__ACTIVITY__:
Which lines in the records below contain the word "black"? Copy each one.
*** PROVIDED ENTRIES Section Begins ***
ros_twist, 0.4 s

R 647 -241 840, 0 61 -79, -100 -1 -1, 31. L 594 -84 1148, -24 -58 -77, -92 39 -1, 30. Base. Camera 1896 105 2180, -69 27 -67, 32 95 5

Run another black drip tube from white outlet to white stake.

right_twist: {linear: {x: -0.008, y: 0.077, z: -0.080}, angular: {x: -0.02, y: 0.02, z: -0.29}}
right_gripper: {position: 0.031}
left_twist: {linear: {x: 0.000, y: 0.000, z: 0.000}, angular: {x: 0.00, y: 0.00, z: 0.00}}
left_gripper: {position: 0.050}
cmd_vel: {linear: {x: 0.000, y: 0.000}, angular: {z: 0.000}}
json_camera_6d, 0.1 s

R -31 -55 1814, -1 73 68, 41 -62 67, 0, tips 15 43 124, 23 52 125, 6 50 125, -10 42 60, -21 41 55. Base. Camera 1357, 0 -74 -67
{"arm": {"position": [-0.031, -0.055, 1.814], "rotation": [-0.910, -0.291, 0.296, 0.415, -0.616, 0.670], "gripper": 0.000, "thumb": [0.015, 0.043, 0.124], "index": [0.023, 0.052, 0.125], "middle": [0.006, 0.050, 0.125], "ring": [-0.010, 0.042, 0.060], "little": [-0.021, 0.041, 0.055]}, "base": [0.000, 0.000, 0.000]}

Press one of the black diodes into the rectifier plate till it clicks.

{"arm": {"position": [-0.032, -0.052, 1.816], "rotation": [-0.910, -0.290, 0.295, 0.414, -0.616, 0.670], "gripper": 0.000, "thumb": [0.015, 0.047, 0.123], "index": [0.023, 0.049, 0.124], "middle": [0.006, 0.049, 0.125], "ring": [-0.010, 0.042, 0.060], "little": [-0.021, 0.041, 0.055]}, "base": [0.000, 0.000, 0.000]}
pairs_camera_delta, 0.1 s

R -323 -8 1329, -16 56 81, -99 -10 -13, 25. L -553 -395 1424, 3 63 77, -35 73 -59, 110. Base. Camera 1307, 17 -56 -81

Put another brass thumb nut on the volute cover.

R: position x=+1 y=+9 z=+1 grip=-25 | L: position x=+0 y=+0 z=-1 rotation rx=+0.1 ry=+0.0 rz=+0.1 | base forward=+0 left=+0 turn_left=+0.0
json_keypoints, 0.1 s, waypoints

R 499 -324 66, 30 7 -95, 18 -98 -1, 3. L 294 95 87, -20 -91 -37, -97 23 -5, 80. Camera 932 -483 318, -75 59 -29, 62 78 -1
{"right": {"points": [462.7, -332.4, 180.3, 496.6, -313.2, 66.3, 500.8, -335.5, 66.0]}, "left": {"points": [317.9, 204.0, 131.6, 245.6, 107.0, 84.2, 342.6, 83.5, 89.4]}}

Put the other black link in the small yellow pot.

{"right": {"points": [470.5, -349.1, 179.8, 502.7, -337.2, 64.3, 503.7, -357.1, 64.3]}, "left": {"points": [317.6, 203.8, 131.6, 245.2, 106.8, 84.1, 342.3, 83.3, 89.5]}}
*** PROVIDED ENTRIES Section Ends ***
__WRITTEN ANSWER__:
Run another black drip tube from white outlet to white stake.
Press one of the black diodes into the rectifier plate till it clicks.
Put the other black link in the small yellow pot.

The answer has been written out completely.